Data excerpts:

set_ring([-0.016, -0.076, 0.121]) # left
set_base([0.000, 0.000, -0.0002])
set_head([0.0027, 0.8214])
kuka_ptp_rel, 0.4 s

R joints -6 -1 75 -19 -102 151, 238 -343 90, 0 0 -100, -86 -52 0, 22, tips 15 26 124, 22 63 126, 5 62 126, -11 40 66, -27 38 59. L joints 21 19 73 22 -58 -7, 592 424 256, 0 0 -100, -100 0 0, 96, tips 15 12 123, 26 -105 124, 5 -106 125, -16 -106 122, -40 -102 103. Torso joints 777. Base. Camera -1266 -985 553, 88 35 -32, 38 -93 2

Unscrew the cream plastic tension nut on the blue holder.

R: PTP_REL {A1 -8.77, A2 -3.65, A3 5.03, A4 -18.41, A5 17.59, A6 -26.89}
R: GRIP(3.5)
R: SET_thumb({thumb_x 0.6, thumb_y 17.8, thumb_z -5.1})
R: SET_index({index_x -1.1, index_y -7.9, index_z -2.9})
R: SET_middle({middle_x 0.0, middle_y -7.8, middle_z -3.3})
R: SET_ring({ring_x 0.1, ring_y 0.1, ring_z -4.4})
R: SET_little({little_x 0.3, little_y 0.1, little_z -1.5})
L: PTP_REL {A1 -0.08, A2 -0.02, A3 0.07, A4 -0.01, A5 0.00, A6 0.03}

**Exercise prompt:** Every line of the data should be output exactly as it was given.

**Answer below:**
set_ring([-0.016, -0.076, 0.121]) # left
set_base([0.000, 0.000, -0.0002])
set_head([0.0027, 0.8214])
kuka_ptp_rel, 0.4 s

R joints -6 -1 75 -19 -102 151, 238 -343 90, 0 0 -100, -86 -52 0, 22, tips 15 26 124, 22 63 126, 5 62 126, -11 40 66, -27 38 59. L joints 21 19 73 22 -58 -7, 592 424 256, 0 0 -100, -100 0 0, 96, tips 15 12 123, 26 -105 124, 5 -106 125, -16 -106 122, -40 -102 103. Torso joints 777. Base. Camera -1266 -985 553, 88 35 -32, 38 -93 2

Unscrew the cream plastic tension nut on the blue holder.

R: PTP_REL {A1 -8.77, A2 -3.65, A3 5.03, A4 -18.41, A5 17.59, A6 -26.89}
R: GRIP(3.5)
R: SET_thumb({thumb_x 0.6, thumb_y 17.8, thumb_z -5.1})
R: SET_index({index_x -1.1, index_y -7.9, index_z -2.9})
R: SET_middle({middle_x 0.0, middle_y -7.8, middle_z -3.3})
R: SET_ring({ring_x 0.1, ring_y 0.1, ring_z -4.4})
R: SET_little({little_x 0.3, little_y 0.1, little_z -1.5})
L: PTP_REL {A1 -0.08, A2 -0.02, A3 0.07, A4 -0.01, A5 0.00, A6 0.03}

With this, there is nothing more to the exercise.